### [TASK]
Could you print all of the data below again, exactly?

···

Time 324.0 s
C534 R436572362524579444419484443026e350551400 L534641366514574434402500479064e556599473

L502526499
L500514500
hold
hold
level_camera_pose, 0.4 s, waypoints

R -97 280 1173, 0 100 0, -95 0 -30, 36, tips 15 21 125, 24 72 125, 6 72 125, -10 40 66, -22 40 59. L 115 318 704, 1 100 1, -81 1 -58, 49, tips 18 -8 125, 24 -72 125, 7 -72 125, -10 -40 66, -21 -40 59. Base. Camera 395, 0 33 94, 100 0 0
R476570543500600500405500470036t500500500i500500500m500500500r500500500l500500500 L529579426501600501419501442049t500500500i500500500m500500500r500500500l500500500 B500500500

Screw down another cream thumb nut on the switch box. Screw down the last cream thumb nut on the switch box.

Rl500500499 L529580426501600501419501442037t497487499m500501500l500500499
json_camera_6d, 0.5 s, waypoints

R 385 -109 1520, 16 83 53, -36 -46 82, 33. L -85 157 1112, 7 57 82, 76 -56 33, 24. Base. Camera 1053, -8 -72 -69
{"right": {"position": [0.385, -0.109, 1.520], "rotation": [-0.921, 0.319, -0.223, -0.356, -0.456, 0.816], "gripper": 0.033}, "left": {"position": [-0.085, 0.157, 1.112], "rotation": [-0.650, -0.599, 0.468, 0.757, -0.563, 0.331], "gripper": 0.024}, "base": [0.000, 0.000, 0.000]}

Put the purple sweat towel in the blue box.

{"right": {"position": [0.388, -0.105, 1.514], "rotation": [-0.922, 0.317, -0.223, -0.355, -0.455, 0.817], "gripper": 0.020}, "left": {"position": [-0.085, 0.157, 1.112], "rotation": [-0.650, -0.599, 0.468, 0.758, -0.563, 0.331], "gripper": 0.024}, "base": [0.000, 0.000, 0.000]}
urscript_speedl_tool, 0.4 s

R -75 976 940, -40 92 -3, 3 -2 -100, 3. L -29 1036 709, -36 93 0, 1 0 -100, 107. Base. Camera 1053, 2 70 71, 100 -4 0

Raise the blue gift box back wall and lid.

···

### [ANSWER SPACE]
Time 324.0 s
C534 R436572362524579444419484443026e350551400 L534641366514574434402500479064e556599473

L502526499
L500514500
hold
hold
level_camera_pose, 0.4 s, waypoints

R -97 280 1173, 0 100 0, -95 0 -30, 36, tips 15 21 125, 24 72 125, 6 72 125, -10 40 66, -22 40 59. L 115 318 704, 1 100 1, -81 1 -58, 49, tips 18 -8 125, 24 -72 125, 7 -72 125, -10 -40 66, -21 -40 59. Base. Camera 395, 0 33 94, 100 0 0
R476570543500600500405500470036t500500500i500500500m500500500r500500500l500500500 L529579426501600501419501442049t500500500i500500500m500500500r500500500l500500500 B500500500

Screw down another cream thumb nut on the switch box. Screw down the last cream thumb nut on the switch box.

Rl500500499 L529580426501600501419501442037t497487499m500501500l500500499
json_camera_6d, 0.5 s, waypoints

R 385 -109 1520, 16 83 53, -36 -46 82, 33. L -85 157 1112, 7 57 82, 76 -56 33, 24. Base. Camera 1053, -8 -72 -69
{"right": {"position": [0.385, -0.109, 1.520], "rotation": [-0.921, 0.319, -0.223, -0.356, -0.456, 0.816], "gripper": 0.033}, "left": {"position": [-0.085, 0.157, 1.112], "rotation": [-0.650, -0.599, 0.468, 0.757, -0.563, 0.331], "gripper": 0.024}, "base": [0.000, 0.000, 0.000]}

Put the purple sweat towel in the blue box.

{"right": {"position": [0.388, -0.105, 1.514], "rotation": [-0.922, 0.317, -0.223, -0.355, -0.455, 0.817], "gripper": 0.020}, "left": {"position": [-0.085, 0.157, 1.112], "rotation": [-0.650, -0.599, 0.468, 0.758, -0.563, 0.331], "gripper": 0.024}, "base": [0.000, 0.000, 0.000]}
urscript_speedl_tool, 0.4 s

R -75 976 940, -40 92 -3, 3 -2 -100, 3. L -29 1036 709, -36 93 0, 1 0 -100, 107. Base. Camera 1053, 2 70 71, 100 -4 0

Raise the blue gift box back wall and lid.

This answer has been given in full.